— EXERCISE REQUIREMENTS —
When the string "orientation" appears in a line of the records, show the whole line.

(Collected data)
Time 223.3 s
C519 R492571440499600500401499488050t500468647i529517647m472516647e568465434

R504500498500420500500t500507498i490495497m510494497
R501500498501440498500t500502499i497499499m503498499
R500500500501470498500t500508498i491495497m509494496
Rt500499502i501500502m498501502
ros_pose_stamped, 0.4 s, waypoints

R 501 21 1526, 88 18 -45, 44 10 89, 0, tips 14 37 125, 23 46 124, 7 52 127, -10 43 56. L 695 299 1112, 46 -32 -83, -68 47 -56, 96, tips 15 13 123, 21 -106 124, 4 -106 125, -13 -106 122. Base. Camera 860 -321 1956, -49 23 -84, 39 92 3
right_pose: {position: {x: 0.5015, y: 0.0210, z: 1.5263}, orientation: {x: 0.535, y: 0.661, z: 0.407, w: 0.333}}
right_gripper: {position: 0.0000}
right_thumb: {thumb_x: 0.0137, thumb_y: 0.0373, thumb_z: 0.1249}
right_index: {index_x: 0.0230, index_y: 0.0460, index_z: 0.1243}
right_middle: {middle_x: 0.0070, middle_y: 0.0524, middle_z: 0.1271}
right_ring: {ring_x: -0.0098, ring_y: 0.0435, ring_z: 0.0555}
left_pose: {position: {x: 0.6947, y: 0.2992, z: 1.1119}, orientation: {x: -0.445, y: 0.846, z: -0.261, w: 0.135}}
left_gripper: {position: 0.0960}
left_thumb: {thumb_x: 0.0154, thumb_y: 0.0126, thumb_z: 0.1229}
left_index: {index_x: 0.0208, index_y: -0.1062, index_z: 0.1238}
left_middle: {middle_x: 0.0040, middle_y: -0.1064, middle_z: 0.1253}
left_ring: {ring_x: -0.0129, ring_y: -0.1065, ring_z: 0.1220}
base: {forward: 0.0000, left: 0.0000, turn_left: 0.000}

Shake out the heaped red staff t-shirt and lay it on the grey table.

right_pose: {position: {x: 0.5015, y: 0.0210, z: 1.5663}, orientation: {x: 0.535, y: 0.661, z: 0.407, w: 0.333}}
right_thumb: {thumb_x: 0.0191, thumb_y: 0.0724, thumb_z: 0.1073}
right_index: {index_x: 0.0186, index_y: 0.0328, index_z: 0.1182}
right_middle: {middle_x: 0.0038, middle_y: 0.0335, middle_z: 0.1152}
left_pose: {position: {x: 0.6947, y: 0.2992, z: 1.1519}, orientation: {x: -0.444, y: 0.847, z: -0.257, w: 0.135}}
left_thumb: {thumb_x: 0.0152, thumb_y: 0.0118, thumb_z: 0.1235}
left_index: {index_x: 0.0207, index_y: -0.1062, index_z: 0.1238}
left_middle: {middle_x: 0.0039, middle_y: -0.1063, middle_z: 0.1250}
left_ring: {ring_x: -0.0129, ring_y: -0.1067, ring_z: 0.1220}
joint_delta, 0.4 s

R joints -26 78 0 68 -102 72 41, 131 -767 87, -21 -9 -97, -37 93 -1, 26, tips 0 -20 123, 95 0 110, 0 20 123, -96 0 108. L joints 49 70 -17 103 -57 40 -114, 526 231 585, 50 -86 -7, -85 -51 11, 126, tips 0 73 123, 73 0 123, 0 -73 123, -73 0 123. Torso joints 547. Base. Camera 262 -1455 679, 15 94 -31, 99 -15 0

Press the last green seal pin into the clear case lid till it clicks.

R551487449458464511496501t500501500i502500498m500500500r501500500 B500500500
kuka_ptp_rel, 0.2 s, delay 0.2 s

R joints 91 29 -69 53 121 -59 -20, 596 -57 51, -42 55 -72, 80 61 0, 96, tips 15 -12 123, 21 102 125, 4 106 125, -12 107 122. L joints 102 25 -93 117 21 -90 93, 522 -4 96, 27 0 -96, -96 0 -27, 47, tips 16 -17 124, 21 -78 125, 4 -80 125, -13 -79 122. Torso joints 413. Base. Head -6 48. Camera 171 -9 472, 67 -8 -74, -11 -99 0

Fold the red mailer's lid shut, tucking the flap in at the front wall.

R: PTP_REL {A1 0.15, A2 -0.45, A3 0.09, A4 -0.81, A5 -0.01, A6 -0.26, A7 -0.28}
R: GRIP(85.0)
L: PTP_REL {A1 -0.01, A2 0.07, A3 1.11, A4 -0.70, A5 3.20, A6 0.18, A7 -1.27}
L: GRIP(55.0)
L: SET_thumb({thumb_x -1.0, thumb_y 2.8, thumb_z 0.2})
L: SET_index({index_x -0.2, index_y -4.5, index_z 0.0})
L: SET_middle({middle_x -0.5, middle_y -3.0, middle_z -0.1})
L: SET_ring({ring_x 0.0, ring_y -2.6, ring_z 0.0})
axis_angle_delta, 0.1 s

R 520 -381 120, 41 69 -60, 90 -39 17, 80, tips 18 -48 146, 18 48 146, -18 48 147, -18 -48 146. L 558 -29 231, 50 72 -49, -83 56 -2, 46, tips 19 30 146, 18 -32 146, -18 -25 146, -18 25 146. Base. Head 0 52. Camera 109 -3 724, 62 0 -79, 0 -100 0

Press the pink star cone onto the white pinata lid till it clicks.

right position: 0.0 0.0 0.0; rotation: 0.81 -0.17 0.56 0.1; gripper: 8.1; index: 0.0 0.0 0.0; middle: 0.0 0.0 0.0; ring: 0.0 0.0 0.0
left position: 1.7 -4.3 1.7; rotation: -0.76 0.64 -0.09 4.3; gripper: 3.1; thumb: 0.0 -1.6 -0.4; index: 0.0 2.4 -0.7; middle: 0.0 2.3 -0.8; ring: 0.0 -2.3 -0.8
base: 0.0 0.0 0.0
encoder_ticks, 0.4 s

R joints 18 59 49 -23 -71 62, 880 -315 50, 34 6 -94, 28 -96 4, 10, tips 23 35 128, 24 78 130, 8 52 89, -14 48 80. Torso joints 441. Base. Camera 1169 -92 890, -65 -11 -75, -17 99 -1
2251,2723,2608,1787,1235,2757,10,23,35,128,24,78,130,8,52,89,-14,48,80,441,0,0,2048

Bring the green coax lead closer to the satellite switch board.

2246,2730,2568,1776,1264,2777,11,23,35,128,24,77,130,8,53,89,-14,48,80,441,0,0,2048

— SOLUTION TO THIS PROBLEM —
right_pose: {position: {x: 0.5015, y: 0.0210, z: 1.5263}, orientation: {x: 0.535, y: 0.661, z: 0.407, w: 0.333}}
left_pose: {position: {x: 0.6947, y: 0.2992, z: 1.1119}, orientation: {x: -0.445, y: 0.846, z: -0.261, w: 0.135}}
right_pose: {position: {x: 0.5015, y: 0.0210, z: 1.5663}, orientation: {x: 0.535, y: 0.661, z: 0.407, w: 0.333}}
left_pose: {position: {x: 0.6947, y: 0.2992, z: 1.1519}, orientation: {x: -0.444, y: 0.847, z: -0.257, w: 0.135}}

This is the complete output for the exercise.